EL enacted FSFPR to try and stem organizational losses in 2015. However, the guidelines were admittedly ‘quite flexible’ and ultimately failed to solve the problem for most.

Sources indicate that the 18 clubs collectively lost over €150mm last year.

The league worked with teams and the ELPA to try and add teeth to the cost controls this time around. 

“Linking [player] salaries to the revenues that the clubs generate [should] be a major step forward,” Puyada said.

But it will largely depend on how revenues are calculated and monitored for compliance.

The goal is for every team to eventually reach break-even, though that is not a short-term priority.

EL is hopeful that the revamped CBS will make the league more competitive.

“The rotation of clubs that we’ve had playing in the final four of the playoffs each season [has been] very limited,” Puyada said.

That is largely due to financial imbalances that have existed. There were multisport and well-financed clubs spending upwards of €50mm on players annually, while other teams had operating budgets of €10mm. 

"We work with different countries, with different [financial] realities, [and] different taxation systems," Puyada said. "It was very difficult for [many] clubs to be competitive with [the regulations] that we had."
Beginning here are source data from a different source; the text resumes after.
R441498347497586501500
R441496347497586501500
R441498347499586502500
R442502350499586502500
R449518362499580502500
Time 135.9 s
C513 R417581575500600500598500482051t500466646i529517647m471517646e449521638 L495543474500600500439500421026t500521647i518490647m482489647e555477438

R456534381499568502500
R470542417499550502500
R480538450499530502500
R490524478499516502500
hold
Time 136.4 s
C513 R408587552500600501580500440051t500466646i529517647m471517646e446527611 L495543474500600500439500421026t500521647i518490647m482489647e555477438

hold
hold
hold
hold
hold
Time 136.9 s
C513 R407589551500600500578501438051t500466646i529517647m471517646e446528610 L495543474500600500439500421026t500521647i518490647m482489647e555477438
The aim moving forward is to have six or seven teams capable of winning the title each year. And the hope is if the competition becomes more competitive, that it will draw a larger number of fans and investors.

But EL did not implement a strict cap. It couldn’t and still grow interest and revenues.
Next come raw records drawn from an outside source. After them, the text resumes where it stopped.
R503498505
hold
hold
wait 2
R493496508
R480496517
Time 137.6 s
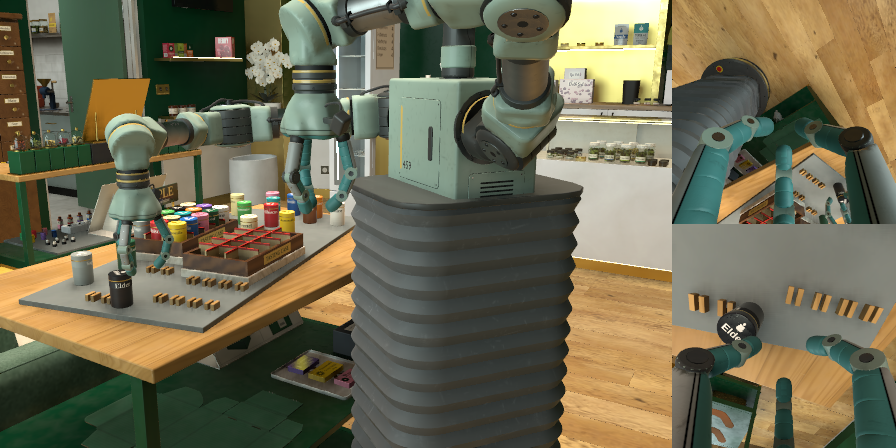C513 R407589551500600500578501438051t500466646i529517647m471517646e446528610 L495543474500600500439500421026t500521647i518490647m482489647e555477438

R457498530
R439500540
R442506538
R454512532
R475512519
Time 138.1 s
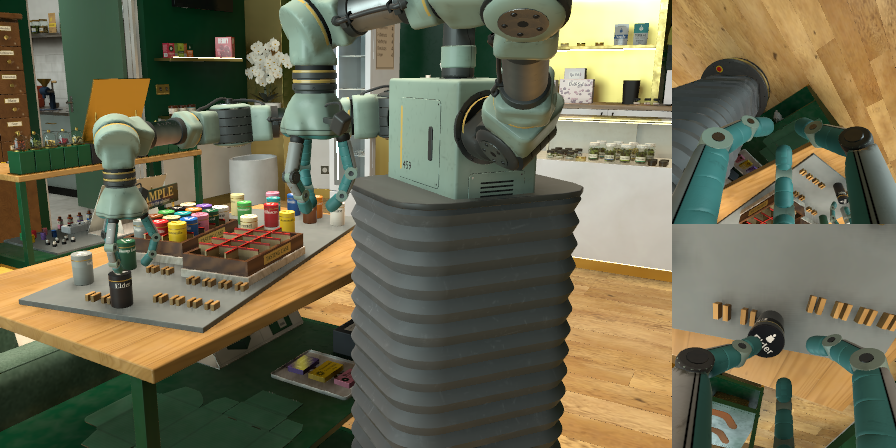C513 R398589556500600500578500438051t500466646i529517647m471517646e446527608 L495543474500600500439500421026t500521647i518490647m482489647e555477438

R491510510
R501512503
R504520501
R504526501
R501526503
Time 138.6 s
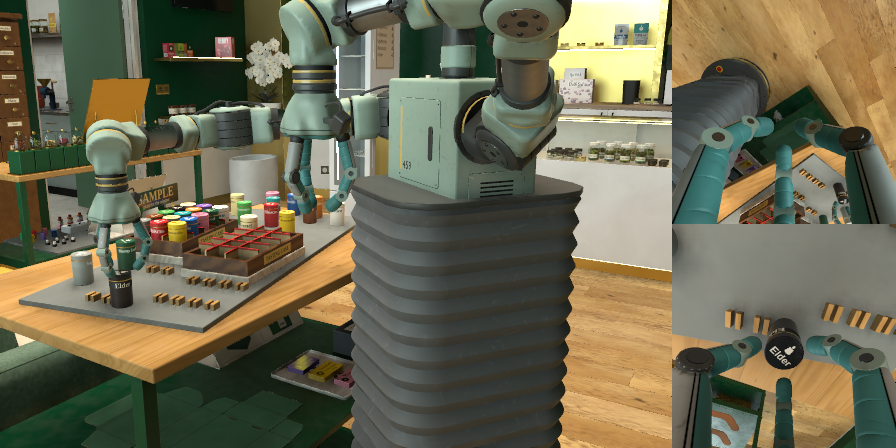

“We need to [be able to] protect some of the key pillars we have in this league,” Puyada said.

That includes its top young players. NIL has made retaining them increasingly challenging (see: Aday Mara).
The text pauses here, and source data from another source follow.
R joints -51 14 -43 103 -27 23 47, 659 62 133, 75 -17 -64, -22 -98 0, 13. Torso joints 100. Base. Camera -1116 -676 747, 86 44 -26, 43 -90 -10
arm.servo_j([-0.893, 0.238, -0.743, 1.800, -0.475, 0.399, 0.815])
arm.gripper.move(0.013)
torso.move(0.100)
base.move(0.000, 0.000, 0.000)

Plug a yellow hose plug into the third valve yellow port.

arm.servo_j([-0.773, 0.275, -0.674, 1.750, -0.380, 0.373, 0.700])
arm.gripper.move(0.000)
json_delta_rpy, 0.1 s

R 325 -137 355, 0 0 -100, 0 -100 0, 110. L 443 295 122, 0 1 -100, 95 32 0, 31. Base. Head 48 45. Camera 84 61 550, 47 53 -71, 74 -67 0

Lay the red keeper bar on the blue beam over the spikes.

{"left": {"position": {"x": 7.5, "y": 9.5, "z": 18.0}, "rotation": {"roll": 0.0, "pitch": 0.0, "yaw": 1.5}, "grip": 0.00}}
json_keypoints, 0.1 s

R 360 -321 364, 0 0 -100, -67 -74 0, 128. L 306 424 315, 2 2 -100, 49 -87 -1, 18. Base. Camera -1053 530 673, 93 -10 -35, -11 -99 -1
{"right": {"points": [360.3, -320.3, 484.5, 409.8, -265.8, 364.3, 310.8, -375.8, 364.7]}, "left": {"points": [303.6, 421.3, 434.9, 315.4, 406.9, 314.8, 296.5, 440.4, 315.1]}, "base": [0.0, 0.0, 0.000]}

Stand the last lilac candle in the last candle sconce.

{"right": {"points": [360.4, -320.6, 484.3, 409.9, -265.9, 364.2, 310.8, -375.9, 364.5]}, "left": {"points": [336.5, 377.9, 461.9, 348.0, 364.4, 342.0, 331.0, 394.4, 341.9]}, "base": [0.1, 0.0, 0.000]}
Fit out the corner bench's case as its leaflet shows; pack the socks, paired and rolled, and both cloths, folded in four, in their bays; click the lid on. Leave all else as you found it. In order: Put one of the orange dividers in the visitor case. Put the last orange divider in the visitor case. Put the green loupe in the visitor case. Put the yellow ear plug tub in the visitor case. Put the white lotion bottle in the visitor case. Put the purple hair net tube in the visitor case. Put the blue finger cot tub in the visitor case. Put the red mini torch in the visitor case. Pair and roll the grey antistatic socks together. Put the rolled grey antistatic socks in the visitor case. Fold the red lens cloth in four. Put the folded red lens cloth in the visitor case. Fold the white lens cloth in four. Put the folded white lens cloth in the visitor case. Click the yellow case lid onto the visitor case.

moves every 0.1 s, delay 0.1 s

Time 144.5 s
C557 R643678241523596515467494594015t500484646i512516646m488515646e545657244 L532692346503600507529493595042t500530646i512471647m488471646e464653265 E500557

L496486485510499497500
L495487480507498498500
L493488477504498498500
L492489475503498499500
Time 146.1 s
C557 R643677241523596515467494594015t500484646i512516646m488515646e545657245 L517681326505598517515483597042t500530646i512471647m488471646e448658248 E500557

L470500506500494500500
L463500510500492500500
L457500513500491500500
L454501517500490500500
EL’s CBS includes an exception that allows clubs to pay players under the age of 23 money that does not count against the cap. There is no max on how much those players can earn.

Clubs will be dissuaded from going over the threshold (exceptions excluded) with a tax that is paid out amongst the non-offenders.

“If somebody wants to spend a lot over the limit, it’s one Euro per Euro,” Puyada said. “So, it’s quite expensive.”

However, EuroLeague does not share revenues equally and the imbalance between haves and have-nots remains. It remains to be seen if clubs that fall into the first bucket will simply pay the tax and proceed as usual.

“Some [likely still will],” Puyada acknowledged. “But they will be funding other teams and that will improve their rosters [over time].” 

The new CBS includes a team salary floor, a minimum amount each club must spend on player salaries. That should force the lowest spending teams to use at least some of the tax proceeds towards improving their roster.

While EL’s recent moves were inspired by American sport concepts, they were not made to necessarily appeal to U.S. investors. 

The new regulations “put the league on another level, [from a business maturation standpoint], compared to other domestic leagues that we have here in Europe,” Puyada said. "We believe [they are] the right tools to generate more money and grow the league [for the long-term].”

It’s worth noting EuroLeague is also the only league in Europe owned by the teams, and that some of its clubs hold long-term licenses (i.e. they can’t be relegated).

Or at least they did. The clubs’ existing 10-year agreements expire in July of 2026.

EL is actively trying to extend those licenses now. There are questions about several clubs, including Real Madrid, FC Barcelona, and Fenerbahce Beko Istanbul, agreeing to sign on.

Outside investors are understandably hesitant to pump more money into the property until they do.

The EuroLeague intends to begin implementing its new regulatory framework next year, regardless; albeit with some flexibility to account for existing contracts. The ‘final model’ will be in place in time for start of the ’27-’28 season.

“It’s [going to be] a change for the European mentality, this new way to calculate salaries and for the clubs to decide on roster compensation based on [league revenues],” Puyada said.

Logic would suggest as American money continues to flow into Europe, that an increasing number of domestic leagues and competitions will follow suit.

But without the same stability in clubs at the top, most seem unlikely to gain the consensus needed for change. It’s simply not the way things are done across the pond.